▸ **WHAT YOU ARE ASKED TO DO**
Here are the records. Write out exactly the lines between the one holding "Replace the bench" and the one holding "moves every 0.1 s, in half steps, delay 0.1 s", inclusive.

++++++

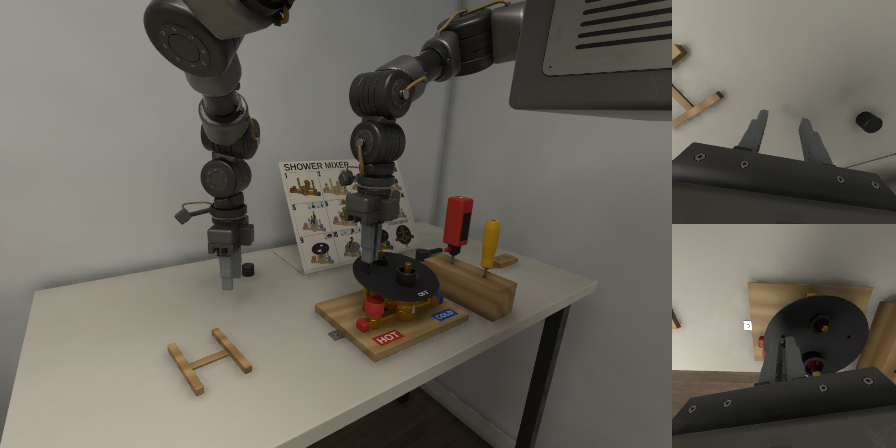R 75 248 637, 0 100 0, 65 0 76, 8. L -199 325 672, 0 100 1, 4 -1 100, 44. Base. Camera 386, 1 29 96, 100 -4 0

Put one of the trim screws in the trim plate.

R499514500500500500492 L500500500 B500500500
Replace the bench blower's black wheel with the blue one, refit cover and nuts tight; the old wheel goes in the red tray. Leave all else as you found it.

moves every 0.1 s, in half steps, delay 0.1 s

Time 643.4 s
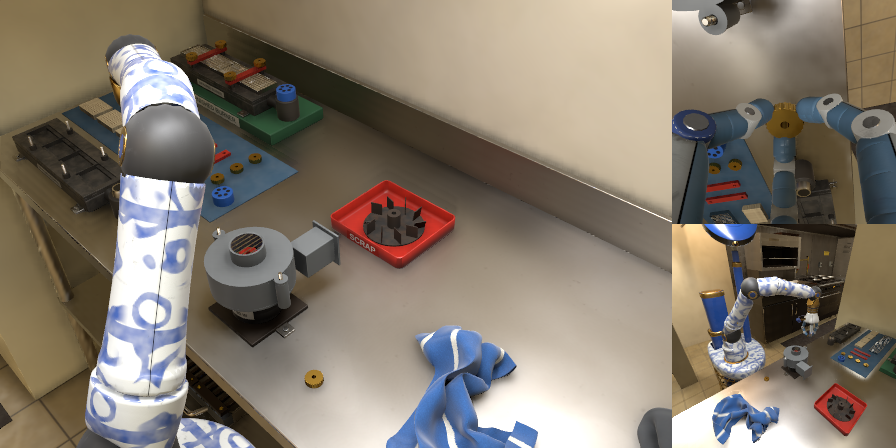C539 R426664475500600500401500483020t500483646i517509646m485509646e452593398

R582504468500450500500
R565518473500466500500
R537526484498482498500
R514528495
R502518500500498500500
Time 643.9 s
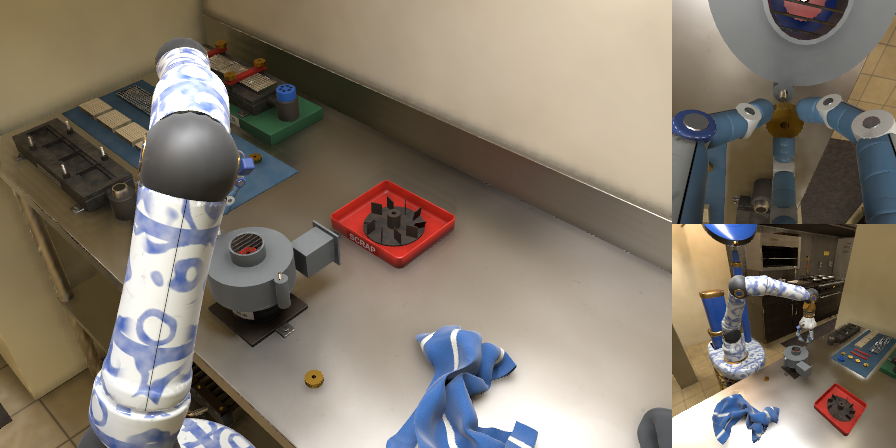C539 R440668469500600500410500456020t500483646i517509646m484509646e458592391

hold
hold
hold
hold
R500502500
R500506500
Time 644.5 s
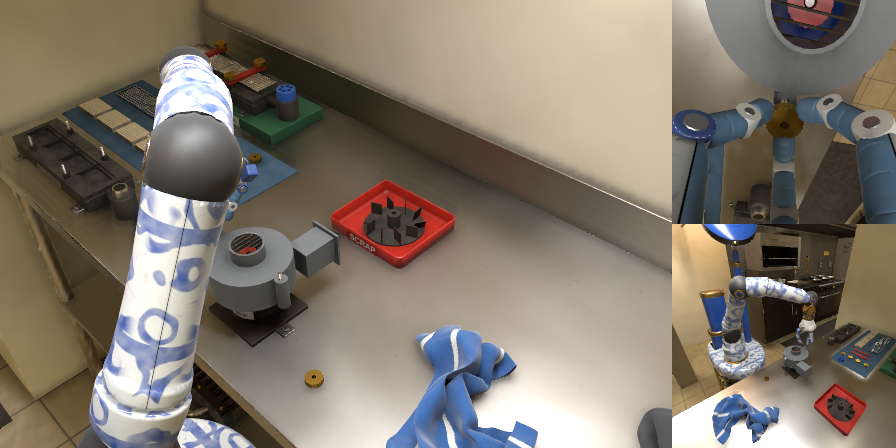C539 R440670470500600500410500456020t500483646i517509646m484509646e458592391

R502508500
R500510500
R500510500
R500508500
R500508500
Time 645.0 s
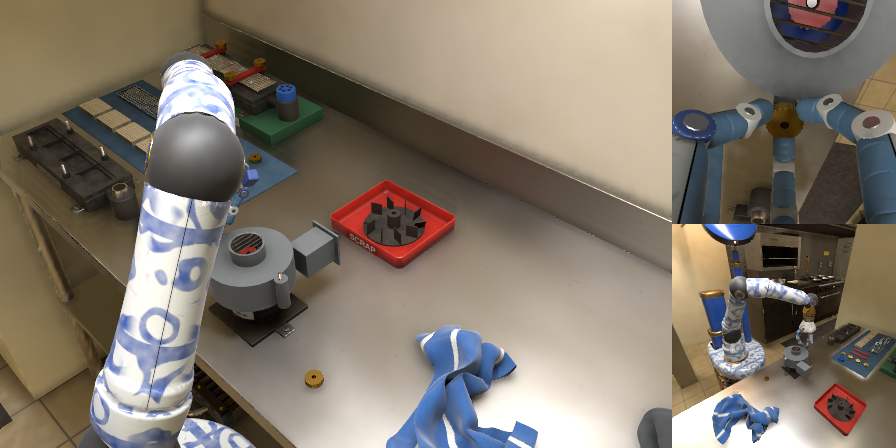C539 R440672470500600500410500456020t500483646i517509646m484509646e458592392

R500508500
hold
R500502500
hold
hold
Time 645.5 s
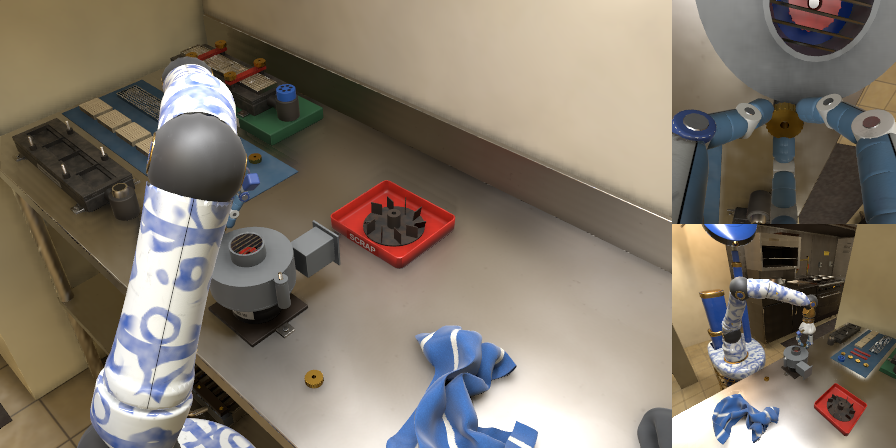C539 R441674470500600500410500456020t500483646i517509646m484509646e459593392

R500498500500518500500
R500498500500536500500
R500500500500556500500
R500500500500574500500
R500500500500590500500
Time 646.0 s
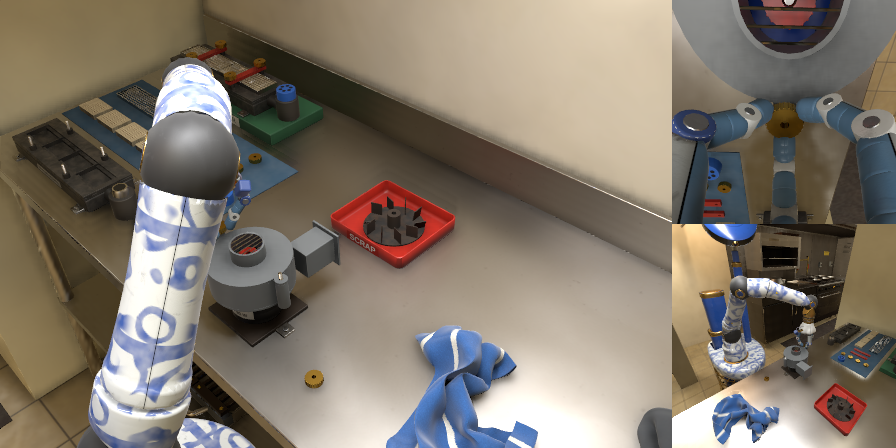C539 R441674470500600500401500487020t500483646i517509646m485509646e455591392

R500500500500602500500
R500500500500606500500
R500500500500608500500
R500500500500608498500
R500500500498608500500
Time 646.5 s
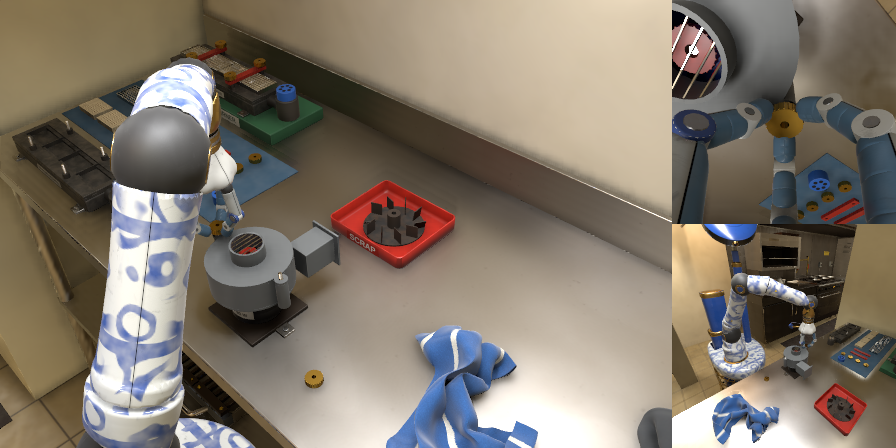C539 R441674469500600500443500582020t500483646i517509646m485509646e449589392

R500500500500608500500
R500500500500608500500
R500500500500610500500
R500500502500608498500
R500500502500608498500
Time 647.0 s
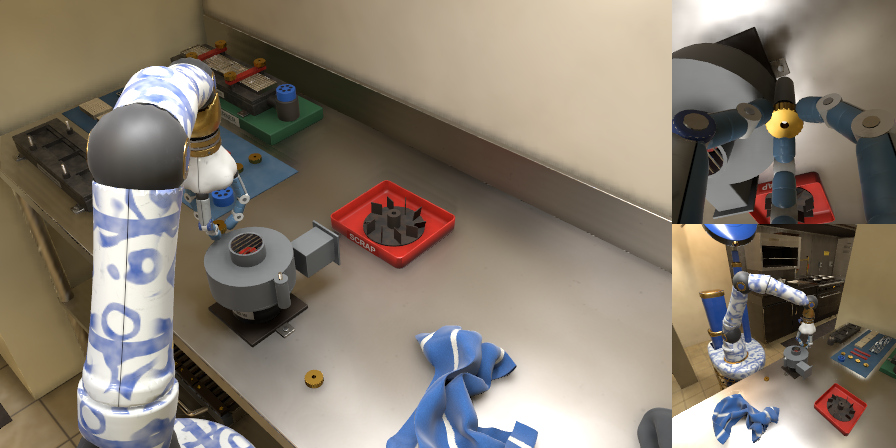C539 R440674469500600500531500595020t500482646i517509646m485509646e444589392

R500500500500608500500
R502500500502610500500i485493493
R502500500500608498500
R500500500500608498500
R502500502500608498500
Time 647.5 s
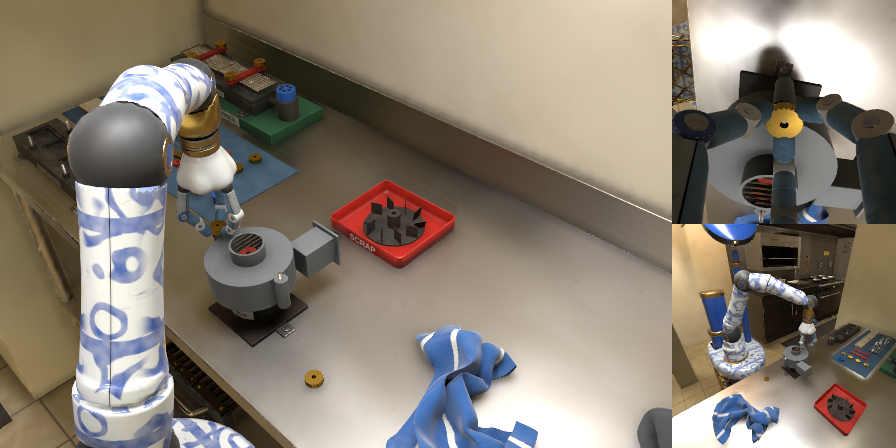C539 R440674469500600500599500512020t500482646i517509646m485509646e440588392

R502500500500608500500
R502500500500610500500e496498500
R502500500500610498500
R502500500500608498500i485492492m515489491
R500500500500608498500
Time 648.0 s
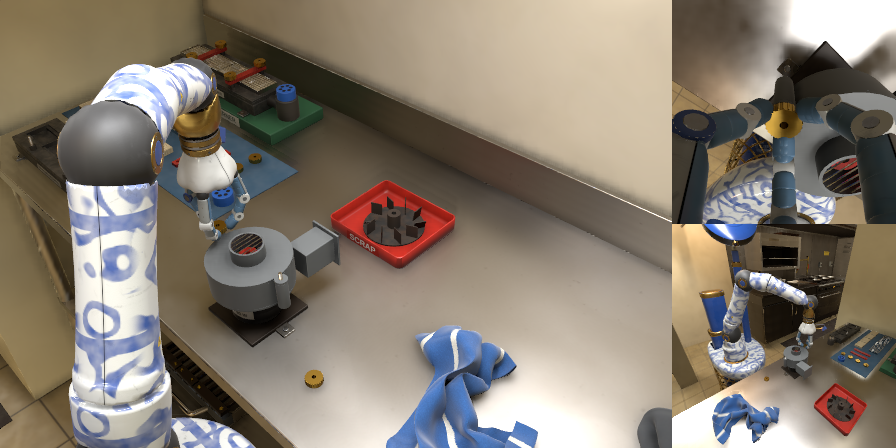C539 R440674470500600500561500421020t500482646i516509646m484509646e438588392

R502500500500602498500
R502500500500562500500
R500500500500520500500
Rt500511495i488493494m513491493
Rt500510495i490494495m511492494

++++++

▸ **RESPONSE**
Replace the bench blower's black wheel with the blue one, refit cover and nuts tight; the old wheel goes in the red tray. Leave all else as you found it.

moves every 0.1 s, in half steps, delay 0.1 s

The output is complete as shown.